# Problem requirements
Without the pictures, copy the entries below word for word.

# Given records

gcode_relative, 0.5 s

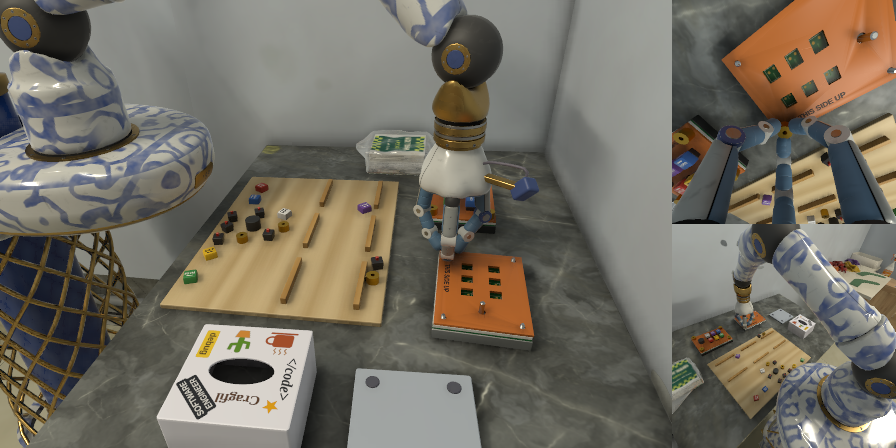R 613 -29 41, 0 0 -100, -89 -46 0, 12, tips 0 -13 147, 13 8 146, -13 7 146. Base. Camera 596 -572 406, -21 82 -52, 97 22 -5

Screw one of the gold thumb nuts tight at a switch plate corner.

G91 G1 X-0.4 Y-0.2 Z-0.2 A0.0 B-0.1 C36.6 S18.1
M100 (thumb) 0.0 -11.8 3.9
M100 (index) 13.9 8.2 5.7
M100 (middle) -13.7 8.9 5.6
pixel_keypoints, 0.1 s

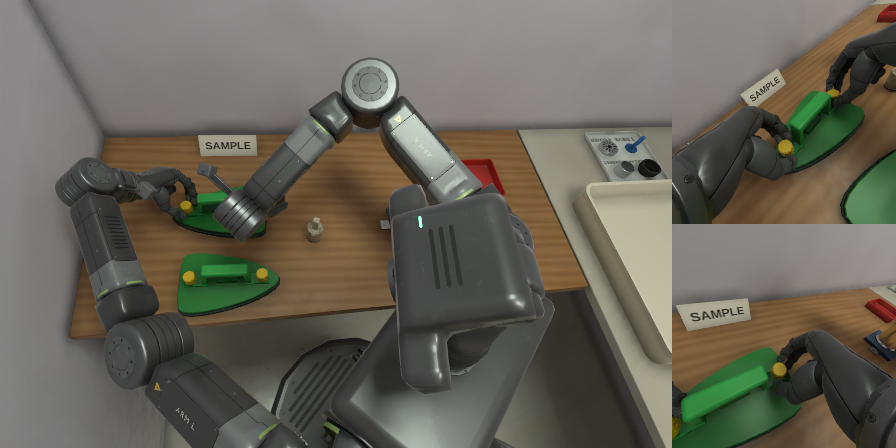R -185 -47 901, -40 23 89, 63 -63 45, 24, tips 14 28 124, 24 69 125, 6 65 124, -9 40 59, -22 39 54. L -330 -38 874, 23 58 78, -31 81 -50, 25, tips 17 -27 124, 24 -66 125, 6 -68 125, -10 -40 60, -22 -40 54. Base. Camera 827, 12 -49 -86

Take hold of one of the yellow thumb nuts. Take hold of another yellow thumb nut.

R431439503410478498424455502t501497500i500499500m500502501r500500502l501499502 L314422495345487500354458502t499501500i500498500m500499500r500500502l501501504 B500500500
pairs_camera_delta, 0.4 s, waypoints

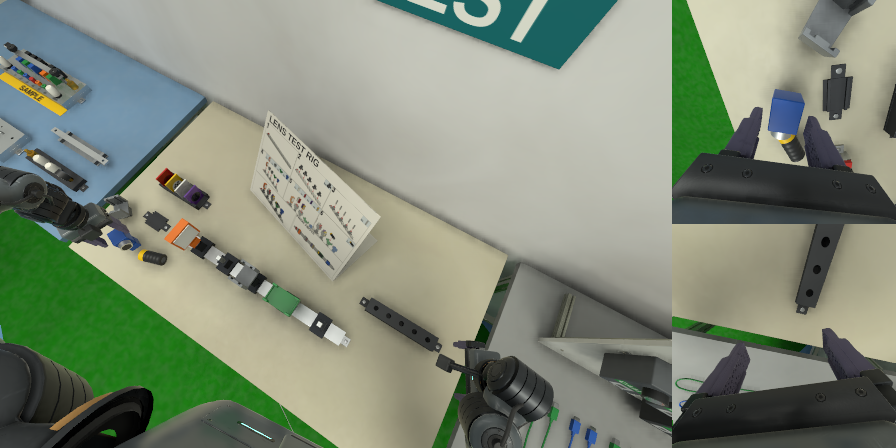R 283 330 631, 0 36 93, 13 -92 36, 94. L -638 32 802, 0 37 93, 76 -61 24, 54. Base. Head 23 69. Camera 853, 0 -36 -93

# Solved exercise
gcode_relative, 0.5 s

R 613 -29 41, 0 0 -100, -89 -46 0, 12, tips 0 -13 147, 13 8 146, -13 7 146. Base. Camera 596 -572 406, -21 82 -52, 97 22 -5

Screw one of the gold thumb nuts tight at a switch plate corner.

G91 G1 X-0.4 Y-0.2 Z-0.2 A0.0 B-0.1 C36.6 S18.1
M100 (thumb) 0.0 -11.8 3.9
M100 (index) 13.9 8.2 5.7
M100 (middle) -13.7 8.9 5.6
pixel_keypoints, 0.1 s

R -185 -47 901, -40 23 89, 63 -63 45, 24, tips 14 28 124, 24 69 125, 6 65 124, -9 40 59, -22 39 54. L -330 -38 874, 23 58 78, -31 81 -50, 25, tips 17 -27 124, 24 -66 125, 6 -68 125, -10 -40 60, -22 -40 54. Base. Camera 827, 12 -49 -86

Take hold of one of the yellow thumb nuts. Take hold of another yellow thumb nut.

R431439503410478498424455502t501497500i500499500m500502501r500500502l501499502 L314422495345487500354458502t499501500i500498500m500499500r500500502l501501504 B500500500
pairs_camera_delta, 0.4 s, waypoints

R 283 330 631, 0 36 93, 13 -92 36, 94. L -638 32 802, 0 37 93, 76 -61 24, 54. Base. Head 23 69. Camera 853, 0 -36 -93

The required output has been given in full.